Description: Astronaut Jan Davis narrates this program, which deals with the nature of microgravity, different ways of creating microgravity, and the four scientific disciplines in NASA's microgravity research program. Video footage from three shuttle missions is included.
 

Grade Level: 5-12

Science Standards: Science as Inquiry
-Abilities necessary to do scientific inquiry
-Understanding about scientific inquiry
Physical Science
-Properties and changes of properties in matter
-Motions and forces
-Transfer of energy
-Chemical reactions

Mathematics Standards:
Problem Solving
Connections
Geometry and Spatial Sense



Table of Contents

Introduction

This guide provides background information and activities to be used with the Liftoff to Learning series Microgravity videotape. In this program we talk about four scientific disciplines. We will also discuss them here, but first we will answer three important questions:

  • What is microgravity?
  • Why do we go to space to achieve it?
  • Why is microgravity an ideal setting for conducting many types of scientific investigations?

What Is Microgravity?

For our purposes, the prefix "micro" means "small." Microgravity, though, is not "small gravity." In a microgravity environment we reduce the local effects of gravity; we do not take away the force of gravity itself. A microgravity environment is one that will impart a small acceleration to an object. In practice, such accelerations will range from about one hundredth to about one millionth of the gravitational acceleration near the surface of the Earth.

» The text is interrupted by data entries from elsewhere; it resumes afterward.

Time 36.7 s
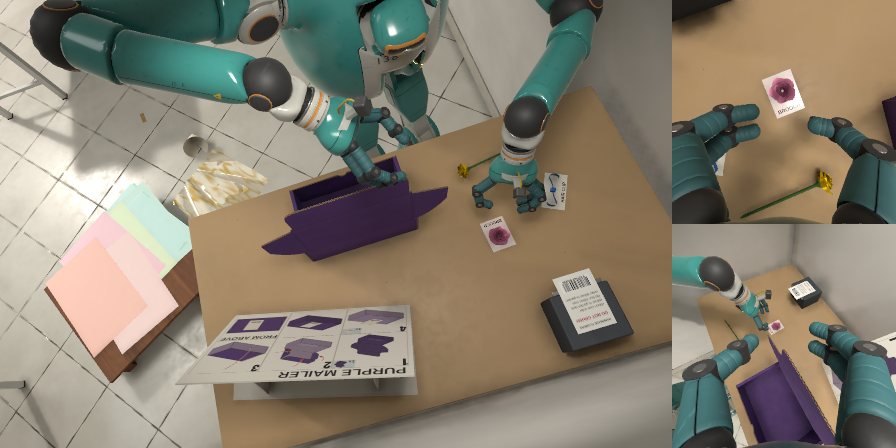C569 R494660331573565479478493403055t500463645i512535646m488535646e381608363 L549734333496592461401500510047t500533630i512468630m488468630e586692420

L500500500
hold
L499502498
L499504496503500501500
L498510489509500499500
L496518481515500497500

If you stepped off a roof five meters above Earth, you would land on the ground in just one second. In a microgravity environment with one hundredth of Earth's gravitational acceleration, the same drop would take 10 seconds. In a one-millionth (gravity) environment, the same drop would take 1,000 seconds, or about 17 minutes!

 Figure 1illustration of principle at right

   It is not necessary to go far out into space to create a microgravity environment. Such an environment can be created through the act of freefall. Imagine riding in an elevator to the top floor of a tall building (see Figure 1).

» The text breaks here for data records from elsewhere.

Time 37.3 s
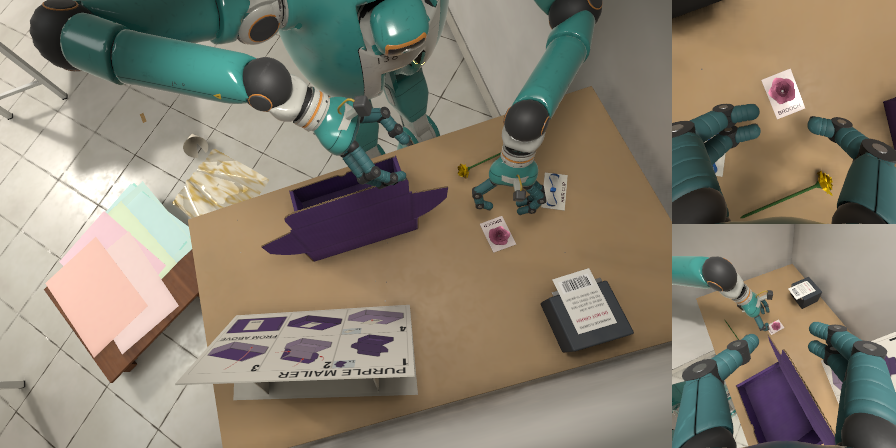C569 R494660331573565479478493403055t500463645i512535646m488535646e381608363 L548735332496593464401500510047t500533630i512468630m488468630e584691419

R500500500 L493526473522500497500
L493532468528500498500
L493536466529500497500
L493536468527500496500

At the top the cables break, causing the car and you to fall to the ground. Since you and the elevator car are falling together, acted on only by gravity, you will float inside the car. In other words, you and the car are accelerating downward at the same rate. If a scale were present, your weight would not register because the scale would be falling too. This is shown in the right-hand column of Figure 1, and in cartoon version in the videotape.

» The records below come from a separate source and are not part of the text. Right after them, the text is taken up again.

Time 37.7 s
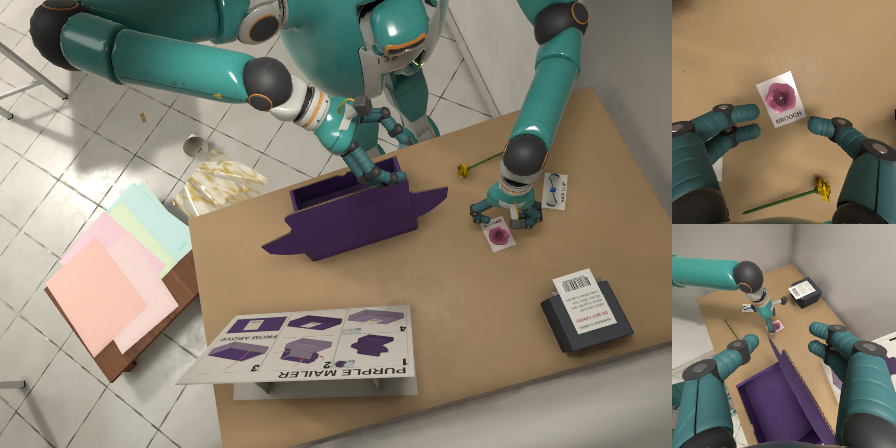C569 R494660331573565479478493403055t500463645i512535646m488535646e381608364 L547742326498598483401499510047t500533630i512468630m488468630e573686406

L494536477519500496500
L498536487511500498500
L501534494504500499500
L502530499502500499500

Going to Space for Microgravity  contents

Scientists create microgravity using a number of technologies, each depending upon the act of freefall. Drop towers and drop tubes are "high-tech" versions of the elevator analogy. Airplanes can achieve low gravity by flying parabolic trajectories. Figure 2 illustrates a single parabola. The airplane does about 40 of these on each flight. This is comparable to a giant roller coaster ride. As the plane goes across the top of the arc, everything inside is in freefall. Small rockets provide a third technology for creating microgravity (Figure 3). A sounding rocket follows a suborbital trajectory. One might call such a trajectory a higher and farther extension of the airplane ride. It is similar to a single, very high hill on a roller coaster.

KC-135 flight characterisitcs
Unfortunately, all of these methods for creating microgravity share a common problem, time. After a few seconds or minutes of low-G, Earth gets in the way and the freefall stops. To conduct longer term experiments, you have to go into Earth orbit. Even here, though, you are still using freefall. You can think of an orbit as a yet higher and further extension of the rocket flight in Figure 3. This is explained in the videotape, using a cartoon to represent a "thought experiment." A baseball is thrown harder and harder from the top of a very high mountain until it winds up in orbit.
illustration of parabolic trajectory

Microgravity: An Ideal Environment  contents

Consider an important term: controls. In the scientific sense, this does not mean that you just change things however you want. You take one factor and change it carefully. You control, or keep constant, all the other factors. For example, you want to see what happens to iron at very high temperatures. You take two identical pieces of iron and heat one of them, keeping the other at a constant temperature. To the best of your ability, you keep things like pressure on the samples the same, varying only the temperature.

This is the sort of thing that scientists can now do with gravity. Let's say that you want to know what happens to crystals, flames, liquids, or growing tissue when gravity's effects are almost completely eliminated.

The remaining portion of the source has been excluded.